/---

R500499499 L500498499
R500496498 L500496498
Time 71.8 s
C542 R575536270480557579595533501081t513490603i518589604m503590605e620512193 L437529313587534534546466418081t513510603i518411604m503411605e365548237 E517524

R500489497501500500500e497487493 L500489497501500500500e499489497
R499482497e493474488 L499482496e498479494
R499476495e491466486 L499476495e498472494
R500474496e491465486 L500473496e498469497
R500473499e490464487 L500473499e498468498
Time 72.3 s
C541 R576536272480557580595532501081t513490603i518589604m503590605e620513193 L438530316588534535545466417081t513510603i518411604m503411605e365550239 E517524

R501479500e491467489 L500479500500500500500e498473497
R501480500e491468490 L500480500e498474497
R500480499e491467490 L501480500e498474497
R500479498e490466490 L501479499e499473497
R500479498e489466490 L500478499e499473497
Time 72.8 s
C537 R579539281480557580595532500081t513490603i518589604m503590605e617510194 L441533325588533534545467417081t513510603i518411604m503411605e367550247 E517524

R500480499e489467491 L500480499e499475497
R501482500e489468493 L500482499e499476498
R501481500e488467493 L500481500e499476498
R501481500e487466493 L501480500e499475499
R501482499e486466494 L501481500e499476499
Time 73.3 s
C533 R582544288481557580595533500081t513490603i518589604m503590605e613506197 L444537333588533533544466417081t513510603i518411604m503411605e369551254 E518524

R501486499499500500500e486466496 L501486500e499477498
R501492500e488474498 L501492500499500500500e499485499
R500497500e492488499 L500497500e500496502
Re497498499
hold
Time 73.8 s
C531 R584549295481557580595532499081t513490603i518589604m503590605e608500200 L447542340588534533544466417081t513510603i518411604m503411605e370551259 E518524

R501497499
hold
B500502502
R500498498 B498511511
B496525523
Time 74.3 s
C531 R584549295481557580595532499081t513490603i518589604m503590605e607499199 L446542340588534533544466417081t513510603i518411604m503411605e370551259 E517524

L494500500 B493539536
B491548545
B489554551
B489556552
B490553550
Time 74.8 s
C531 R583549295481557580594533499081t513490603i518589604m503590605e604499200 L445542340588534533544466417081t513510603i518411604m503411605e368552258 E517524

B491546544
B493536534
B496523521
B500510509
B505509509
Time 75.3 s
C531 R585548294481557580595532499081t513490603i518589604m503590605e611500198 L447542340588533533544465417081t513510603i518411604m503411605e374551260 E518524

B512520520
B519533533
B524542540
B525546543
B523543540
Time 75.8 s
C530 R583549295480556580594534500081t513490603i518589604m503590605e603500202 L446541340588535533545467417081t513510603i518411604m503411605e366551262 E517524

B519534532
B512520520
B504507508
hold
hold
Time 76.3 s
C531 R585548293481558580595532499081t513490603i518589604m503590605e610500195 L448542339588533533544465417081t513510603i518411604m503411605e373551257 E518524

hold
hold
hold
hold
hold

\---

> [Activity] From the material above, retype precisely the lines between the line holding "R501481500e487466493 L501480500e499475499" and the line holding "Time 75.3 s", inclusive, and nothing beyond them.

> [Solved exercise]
R501481500e487466493 L501480500e499475499
R501482499e486466494 L501481500e499476499
Time 73.3 s
C533 R582544288481557580595533500081t513490603i518589604m503590605e613506197 L444537333588533533544466417081t513510603i518411604m503411605e369551254 E518524

R501486499499500500500e486466496 L501486500e499477498
R501492500e488474498 L501492500499500500500e499485499
R500497500e492488499 L500497500e500496502
Re497498499
hold
Time 73.8 s
C531 R584549295481557580595532499081t513490603i518589604m503590605e608500200 L447542340588534533544466417081t513510603i518411604m503411605e370551259 E518524

R501497499
hold
B500502502
R500498498 B498511511
B496525523
Time 74.3 s
C531 R584549295481557580595532499081t513490603i518589604m503590605e607499199 L446542340588534533544466417081t513510603i518411604m503411605e370551259 E517524

L494500500 B493539536
B491548545
B489554551
B489556552
B490553550
Time 74.8 s
C531 R583549295481557580594533499081t513490603i518589604m503590605e604499200 L445542340588534533544466417081t513510603i518411604m503411605e368552258 E517524

B491546544
B493536534
B496523521
B500510509
B505509509
Time 75.3 s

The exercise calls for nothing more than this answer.